Which is how SQLAthanor came about.

It adds simple methods like to_json(), new_from_csv(), and update_from_csv() to your SQLAlchemy declarative models and provides powerful configuration options that give you tons of flexibility.

Key SQLAthanor Features

  • Easy to adopt: Just tweak your existing SQLAlchemy import statements and you're good to go.
  • With one method call, convert SQLAlchemy model instances to:
    • CSV records
    • JSON objects
    • YAML objects
    • Python dict objects (technically, OrderedDict objects but they behave just like dict)
  • With one method call, create or update SQLAlchemy model instances from:
    • Python dict or OrderedDict objects
    • CSV records
    • JSON objects
    • YAML objects
  • Decide which serialization formats you want to support for which models.
  • Decide which columns/attributes you want to include in their serialized form (and pick different columns for different formats, too).
  • Default validation for de-serialized data for every SQLAlchemy data type.
  • Customize the validation used when de-serializing particular columns to match your needs.
  • Works with Declarative Reflection and the SQLAlchemy Automap extension.
  • Programmatically generate Declarative Base Models from serialized data.
  • Programmatically generate SQLAlchemy Table objects from serialized data.
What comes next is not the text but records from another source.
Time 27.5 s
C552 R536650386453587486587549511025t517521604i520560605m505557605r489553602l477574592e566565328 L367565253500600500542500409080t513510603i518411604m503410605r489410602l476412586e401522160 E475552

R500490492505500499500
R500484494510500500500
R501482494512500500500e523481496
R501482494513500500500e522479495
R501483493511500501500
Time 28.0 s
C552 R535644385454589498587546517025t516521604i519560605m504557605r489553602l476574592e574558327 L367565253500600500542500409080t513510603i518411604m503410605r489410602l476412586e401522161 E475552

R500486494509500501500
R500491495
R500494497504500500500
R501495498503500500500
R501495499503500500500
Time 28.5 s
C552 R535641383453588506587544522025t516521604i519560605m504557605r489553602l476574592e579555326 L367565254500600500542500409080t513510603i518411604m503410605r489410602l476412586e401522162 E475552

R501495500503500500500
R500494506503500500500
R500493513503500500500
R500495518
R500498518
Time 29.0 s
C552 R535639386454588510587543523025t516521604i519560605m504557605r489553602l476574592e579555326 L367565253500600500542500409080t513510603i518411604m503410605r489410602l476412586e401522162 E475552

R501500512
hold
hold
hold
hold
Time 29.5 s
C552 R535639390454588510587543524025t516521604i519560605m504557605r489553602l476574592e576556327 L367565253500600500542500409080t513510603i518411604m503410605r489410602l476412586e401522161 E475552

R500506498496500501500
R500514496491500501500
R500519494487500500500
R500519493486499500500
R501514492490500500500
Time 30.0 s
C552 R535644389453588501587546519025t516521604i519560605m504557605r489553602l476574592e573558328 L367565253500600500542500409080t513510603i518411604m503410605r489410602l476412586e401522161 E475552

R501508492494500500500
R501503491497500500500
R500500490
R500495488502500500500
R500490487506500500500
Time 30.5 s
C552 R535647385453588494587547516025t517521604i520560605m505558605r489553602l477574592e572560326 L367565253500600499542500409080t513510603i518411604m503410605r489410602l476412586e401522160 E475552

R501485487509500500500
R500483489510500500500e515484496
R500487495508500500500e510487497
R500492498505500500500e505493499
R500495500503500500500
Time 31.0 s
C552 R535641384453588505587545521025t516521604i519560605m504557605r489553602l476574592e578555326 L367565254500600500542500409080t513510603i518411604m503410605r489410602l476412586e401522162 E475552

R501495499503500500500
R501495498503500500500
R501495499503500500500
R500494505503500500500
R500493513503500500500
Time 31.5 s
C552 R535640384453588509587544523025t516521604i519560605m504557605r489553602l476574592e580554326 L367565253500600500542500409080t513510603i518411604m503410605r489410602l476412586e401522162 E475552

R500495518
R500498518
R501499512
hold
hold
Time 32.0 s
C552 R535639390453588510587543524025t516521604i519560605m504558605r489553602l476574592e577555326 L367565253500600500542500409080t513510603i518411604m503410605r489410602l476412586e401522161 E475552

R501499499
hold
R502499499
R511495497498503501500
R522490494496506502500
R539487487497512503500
SQLAthanor vs Alternatives

For a comparison of SQLAthanor to various alternative serialization/de-serialization approaches, please see full documentation: https://sqlathanor.readthedocs.io/en/latest/index.html#sqlathanor-vs-alternatives


Complete Documentation

SQLAthanor is a complex library that integrates with other complex libraries. We strongly recommend that you review our comprehensive documentation at:

https://sqlathanor.readthedocs.org/en/latest/index.html

Questions and Issues

You can ask questions and report issues on the project's Github Issues Page


Contributing

We welcome contributions and pull requests! For more information, please see the Contributor Guide


Testing

We use TravisCI for our build automation, Codecov.io for our test coverage, and ReadTheDocs for our documentation.

Detailed information about our test suite and how to run tests locally can be found in our Testing Reference.


License

SQLAthanor is made available under an MIT License.